Third-Party Security Manager

Third-Party Security Manager

 Abu Dhabi, NONE

 

Permanent

Role Purpose:
The Third-Party Security Manager is responsible for managing and overseeing third-party risk management and assisting in the review and maintenance of the third-party risk management framework to meet the Group's needs. This role involves supporting the Head of IS Third Party Security in making informed decisions regarding critical third-party vendors and proactively assessing associated risks.

Key Metrics:

• Percentage of third-party assessments completed on or before target dates within planned cost and quality requirements.
• Percentage of implemented risk mitigation controls from the total number of planned controls.
• Number of third-party issues remediated within target dates.
• Percentage of compliance with relevant regulatory requirements.
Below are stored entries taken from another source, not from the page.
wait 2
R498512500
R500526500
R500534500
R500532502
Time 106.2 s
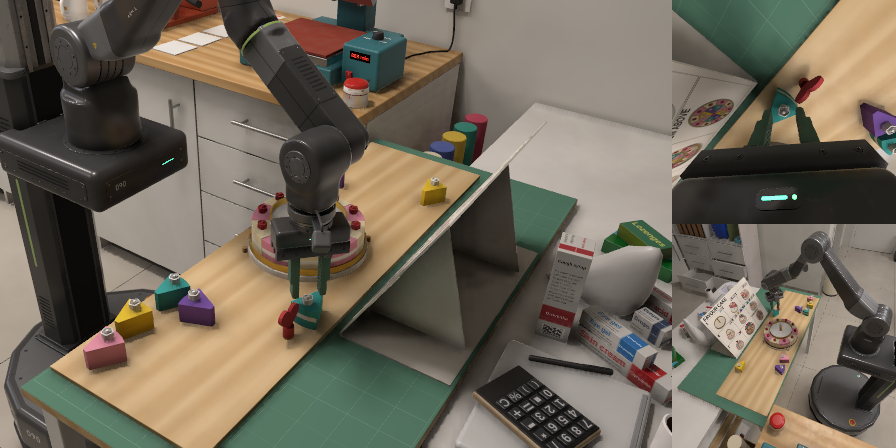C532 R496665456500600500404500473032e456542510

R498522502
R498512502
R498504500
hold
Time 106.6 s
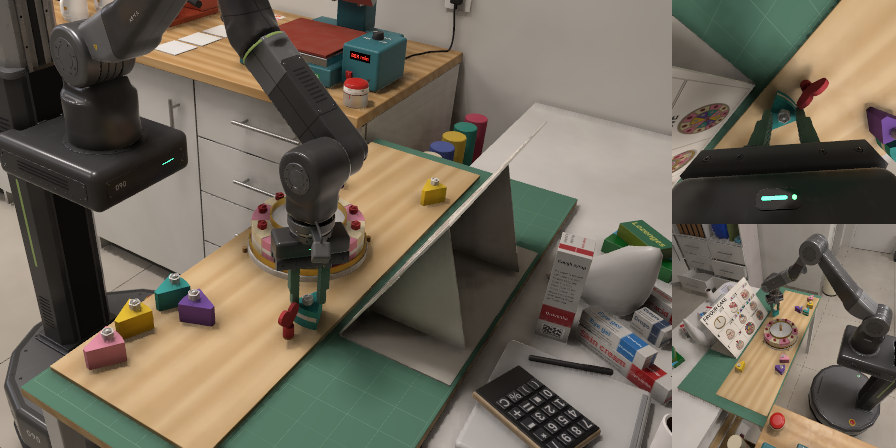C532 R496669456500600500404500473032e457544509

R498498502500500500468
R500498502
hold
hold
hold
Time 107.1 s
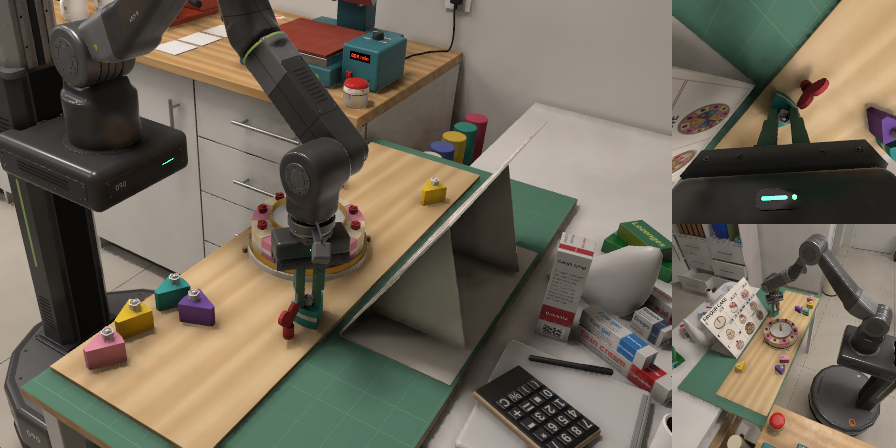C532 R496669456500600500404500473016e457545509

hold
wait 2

Key Accountabilities of the Role:

• Execute and supervise business services, processes, and technologies to conduct business impact analyses.
• Support the Head of IS Third Party Security in articulating risk appetite and third-party security requirements.
• Conduct detailed technical security assessments for third-party security and business operations.
• Perform data privacy impact analyses and assist businesses and vendors in completing assessments as a subject matter expert.
• Manage assessment projects under GISD, ensuring quality and timeliness of delivery.
• Coordinate with subsidiaries and international business units to deliver assessments for third parties and projects per departmental plans.
• Collaborate with internal audit, business units, and risk management teams to align third-party security requirements and mitigating controls.
• Execute technical security assessments for third-party security, reporting findings to GISD leadership and relevant teams.
• Maintain documentation related to the third-party security unit, including policies, procedures, and frameworks.
• Keep the third-party asset criticality register updated with vendor details periodically.
• Report and notify relevant units within GISD of all third-party issues and risks.
• Document and maintain all issues in the third-party issues register.
• Follow up regularly with business units on third-party issues and their action plans.
• Support digital security and cloud security initiatives and participate in the bank's digital transformation efforts.
• Ensure that third-party ecosystems are adequately protected and that security controls are followed by all third parties accessing bank data.
• Assist in maintaining the third-party security risk management framework aligned with the ORM framework.
• Develop and assist in reporting on third-party security KPIs and KRIs through dashboards for various forums.
• Communicate third-party risks and remediation plans to relevant stakeholders and ensure follow-up on implementation.
• Measure, monitor, and report on third-party risks.
• Engage staff and vendors to develop risk mitigation plans for identified risks in vendor reviews.
• Monitor and report on the execution of information security risk mitigation plans.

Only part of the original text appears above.